The Hog's Back Mystery
- First edition (UK)
- Author: Freeman Wills Crofts
- Language: English
- Series: Inspector French
- Genre: Detective
- Publisher: Hodder and Stoughton (UK) Dodd, Mead (US)
- Publication date: 1933
- Publication place: United Kingdom
- Media type: Print
- Preceded by: Death on the Way
- Followed by: The 12.30 from Croydon

= The Hog's Back Mystery =

1933 mystery novel

The Hog's Back Mystery (1933), also known as The Strange Case of Dr. Earle, is a "Golden Age" mystery novel by the Irish author Freeman Wills Crofts. It is the tenth novel in his Inspector French series. The novel is an early example of the police procedural subgenre of detective fiction. It was the first of Croft's books published by Hodder & Stoughton. It was reissued in 2015 by British Library Publishing.

==Plot summary==
The story is set in the scenic North Downs of Surrey, on the ridge known as the Hog's Back, at the time of the building of the A31 bypass. Three school-friends, Julia Earle, her sister Marjorie Lawes, and Ursula Stone gather at Julia and Dr. James Earle's secluded cottage, St. Kilda, to share light-hearted reminiscences of their school-days. Ursula discovers that not only is Julia having an affair with her neighbour Reggie Slade, but that Dr. Earle has been seen in London with a mysterious woman, dressed in grey. As tensions mount, Dr. Earle disappears from his study in extraordinary circumstances: one minute he is sitting in his living room, comfortably settled with newspaper and slippers, and the next he has vanished. Despite the best efforts of the inhabitants of St. Kilda and The Red Cottage, home of Dr. Earle's former partner Dr. Campion, to find some sign of Dr. Earle, no trace is found.

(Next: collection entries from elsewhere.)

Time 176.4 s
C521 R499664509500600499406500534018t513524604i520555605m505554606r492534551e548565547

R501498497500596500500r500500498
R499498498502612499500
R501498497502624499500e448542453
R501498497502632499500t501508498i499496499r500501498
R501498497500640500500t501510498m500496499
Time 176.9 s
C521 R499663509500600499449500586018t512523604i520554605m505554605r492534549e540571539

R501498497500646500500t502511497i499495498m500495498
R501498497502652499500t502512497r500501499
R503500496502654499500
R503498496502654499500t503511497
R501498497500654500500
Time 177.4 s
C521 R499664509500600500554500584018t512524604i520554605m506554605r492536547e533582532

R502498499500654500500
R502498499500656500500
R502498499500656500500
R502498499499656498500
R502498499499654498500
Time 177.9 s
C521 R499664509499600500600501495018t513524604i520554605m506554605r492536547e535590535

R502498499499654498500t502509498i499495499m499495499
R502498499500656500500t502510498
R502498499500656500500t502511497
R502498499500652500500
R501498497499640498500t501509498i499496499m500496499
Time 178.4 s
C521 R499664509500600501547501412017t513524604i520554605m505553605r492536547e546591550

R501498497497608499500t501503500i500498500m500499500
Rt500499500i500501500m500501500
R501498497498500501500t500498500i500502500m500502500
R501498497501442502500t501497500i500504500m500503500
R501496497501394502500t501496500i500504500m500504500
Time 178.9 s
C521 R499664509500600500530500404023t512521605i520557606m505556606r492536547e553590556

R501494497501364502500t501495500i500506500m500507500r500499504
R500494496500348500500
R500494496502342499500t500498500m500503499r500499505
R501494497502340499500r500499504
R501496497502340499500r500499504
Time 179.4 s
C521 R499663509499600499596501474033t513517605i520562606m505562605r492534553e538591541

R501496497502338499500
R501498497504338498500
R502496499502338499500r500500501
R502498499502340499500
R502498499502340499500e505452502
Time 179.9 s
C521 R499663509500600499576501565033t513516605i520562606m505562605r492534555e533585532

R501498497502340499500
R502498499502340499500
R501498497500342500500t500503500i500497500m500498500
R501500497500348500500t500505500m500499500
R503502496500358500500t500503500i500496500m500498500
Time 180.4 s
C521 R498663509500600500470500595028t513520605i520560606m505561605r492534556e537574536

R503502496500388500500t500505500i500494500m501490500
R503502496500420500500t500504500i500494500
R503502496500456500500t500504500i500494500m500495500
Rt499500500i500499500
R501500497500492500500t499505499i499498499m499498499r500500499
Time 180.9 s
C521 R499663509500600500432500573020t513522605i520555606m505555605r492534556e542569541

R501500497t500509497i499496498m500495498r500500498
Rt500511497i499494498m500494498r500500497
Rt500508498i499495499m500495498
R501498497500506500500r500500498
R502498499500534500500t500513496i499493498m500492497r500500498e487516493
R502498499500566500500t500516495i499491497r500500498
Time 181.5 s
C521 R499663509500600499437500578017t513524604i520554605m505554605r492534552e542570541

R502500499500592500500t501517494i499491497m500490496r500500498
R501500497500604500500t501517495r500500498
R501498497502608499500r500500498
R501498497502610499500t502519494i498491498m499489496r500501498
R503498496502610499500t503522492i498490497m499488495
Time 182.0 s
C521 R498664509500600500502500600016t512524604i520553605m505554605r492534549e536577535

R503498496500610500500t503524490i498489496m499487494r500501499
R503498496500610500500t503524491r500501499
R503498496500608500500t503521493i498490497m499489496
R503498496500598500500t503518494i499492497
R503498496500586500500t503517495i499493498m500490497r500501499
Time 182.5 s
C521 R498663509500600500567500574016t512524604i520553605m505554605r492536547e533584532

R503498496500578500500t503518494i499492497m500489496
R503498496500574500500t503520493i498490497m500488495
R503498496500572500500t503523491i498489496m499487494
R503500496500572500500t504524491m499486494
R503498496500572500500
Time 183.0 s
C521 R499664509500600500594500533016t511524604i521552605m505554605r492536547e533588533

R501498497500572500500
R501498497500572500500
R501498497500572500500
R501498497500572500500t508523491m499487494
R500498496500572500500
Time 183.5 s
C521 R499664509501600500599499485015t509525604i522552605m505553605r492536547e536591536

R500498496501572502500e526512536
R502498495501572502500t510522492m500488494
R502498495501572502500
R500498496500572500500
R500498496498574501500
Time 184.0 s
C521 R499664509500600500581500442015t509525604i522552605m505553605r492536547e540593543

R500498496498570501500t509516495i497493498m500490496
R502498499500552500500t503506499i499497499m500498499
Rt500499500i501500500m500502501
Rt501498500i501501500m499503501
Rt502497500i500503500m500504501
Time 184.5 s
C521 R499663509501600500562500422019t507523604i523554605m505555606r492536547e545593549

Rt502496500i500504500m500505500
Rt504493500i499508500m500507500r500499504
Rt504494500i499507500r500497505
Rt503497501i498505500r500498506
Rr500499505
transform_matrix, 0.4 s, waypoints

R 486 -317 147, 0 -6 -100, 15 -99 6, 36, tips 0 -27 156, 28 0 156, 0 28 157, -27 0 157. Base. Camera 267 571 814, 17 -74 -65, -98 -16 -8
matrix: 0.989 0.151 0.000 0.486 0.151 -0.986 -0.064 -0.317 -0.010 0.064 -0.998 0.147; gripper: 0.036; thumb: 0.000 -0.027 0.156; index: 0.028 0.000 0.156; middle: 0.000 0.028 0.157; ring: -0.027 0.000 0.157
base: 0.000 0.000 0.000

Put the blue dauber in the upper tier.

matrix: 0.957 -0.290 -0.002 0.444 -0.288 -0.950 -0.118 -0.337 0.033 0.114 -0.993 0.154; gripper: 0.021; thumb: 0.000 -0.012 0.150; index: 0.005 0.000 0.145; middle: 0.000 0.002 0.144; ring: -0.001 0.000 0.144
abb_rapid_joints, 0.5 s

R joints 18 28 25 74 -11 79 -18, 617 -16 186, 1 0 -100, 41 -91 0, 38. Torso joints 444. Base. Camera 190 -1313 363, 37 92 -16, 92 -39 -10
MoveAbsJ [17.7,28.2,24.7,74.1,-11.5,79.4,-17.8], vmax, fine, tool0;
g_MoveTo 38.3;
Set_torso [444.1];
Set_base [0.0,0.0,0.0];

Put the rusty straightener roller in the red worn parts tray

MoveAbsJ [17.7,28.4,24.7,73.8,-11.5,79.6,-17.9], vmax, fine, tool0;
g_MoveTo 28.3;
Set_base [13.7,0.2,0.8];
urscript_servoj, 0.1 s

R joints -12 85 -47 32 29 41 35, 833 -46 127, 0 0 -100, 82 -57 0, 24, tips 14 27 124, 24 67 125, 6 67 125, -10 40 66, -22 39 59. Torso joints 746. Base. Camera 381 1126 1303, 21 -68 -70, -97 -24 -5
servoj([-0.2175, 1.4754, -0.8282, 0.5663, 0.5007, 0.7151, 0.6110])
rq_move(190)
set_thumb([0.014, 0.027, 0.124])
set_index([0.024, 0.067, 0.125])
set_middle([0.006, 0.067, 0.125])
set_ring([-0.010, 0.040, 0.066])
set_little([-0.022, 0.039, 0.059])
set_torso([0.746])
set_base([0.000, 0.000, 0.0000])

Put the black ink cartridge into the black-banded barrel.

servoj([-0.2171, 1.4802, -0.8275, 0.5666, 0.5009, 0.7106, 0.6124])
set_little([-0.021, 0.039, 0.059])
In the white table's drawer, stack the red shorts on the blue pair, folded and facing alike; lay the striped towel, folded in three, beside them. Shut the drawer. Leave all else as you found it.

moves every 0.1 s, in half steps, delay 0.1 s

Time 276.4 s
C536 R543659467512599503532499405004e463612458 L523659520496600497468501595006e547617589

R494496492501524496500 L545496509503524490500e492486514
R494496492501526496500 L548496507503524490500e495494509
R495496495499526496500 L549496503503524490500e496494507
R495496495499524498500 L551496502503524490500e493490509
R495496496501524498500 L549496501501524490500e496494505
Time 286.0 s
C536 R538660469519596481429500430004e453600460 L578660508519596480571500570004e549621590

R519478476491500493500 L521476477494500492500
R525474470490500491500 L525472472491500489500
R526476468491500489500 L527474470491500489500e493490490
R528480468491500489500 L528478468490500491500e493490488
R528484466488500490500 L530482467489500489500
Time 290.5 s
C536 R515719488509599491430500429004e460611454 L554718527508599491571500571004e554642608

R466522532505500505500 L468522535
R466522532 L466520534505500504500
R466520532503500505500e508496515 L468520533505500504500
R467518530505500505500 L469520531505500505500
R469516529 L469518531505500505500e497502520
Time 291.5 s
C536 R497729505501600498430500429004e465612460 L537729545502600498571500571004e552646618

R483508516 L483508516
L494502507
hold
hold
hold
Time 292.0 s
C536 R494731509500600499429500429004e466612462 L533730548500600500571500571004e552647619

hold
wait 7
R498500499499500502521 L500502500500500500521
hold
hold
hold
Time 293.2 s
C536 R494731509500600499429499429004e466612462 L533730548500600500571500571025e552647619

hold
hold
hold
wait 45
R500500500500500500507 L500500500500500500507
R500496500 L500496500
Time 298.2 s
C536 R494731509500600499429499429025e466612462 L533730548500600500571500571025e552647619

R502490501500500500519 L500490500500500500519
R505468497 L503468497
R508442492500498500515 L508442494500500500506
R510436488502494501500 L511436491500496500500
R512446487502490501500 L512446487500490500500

The police are called in. At first, they suppose Dr. Earle has gone to his inamorata, the woman in grey. However, their investigation uncovers further discrepancies such as his not taking any money or personal belongings. The local police finally turn to Inspector French of Scotland Yard to help solve the mystery. The case soon takes a more complex turn; other people vanish mysteriously, including one of Dr. Earle's house guests. As the situation becomes more perplexing, French finds himself investigating no fewer than four murders.

==Bibliography==
- Evans, Curtis. Masters of the "Humdrum" Mystery: Cecil John Charles Street, Freeman Wills Crofts, Alfred Walter Stewart and the British Detective Novel, 1920-1961. McFarland, 2014.
- Reilly, John M. Twentieth Century Crime & Mystery Writers. Springer, 2015.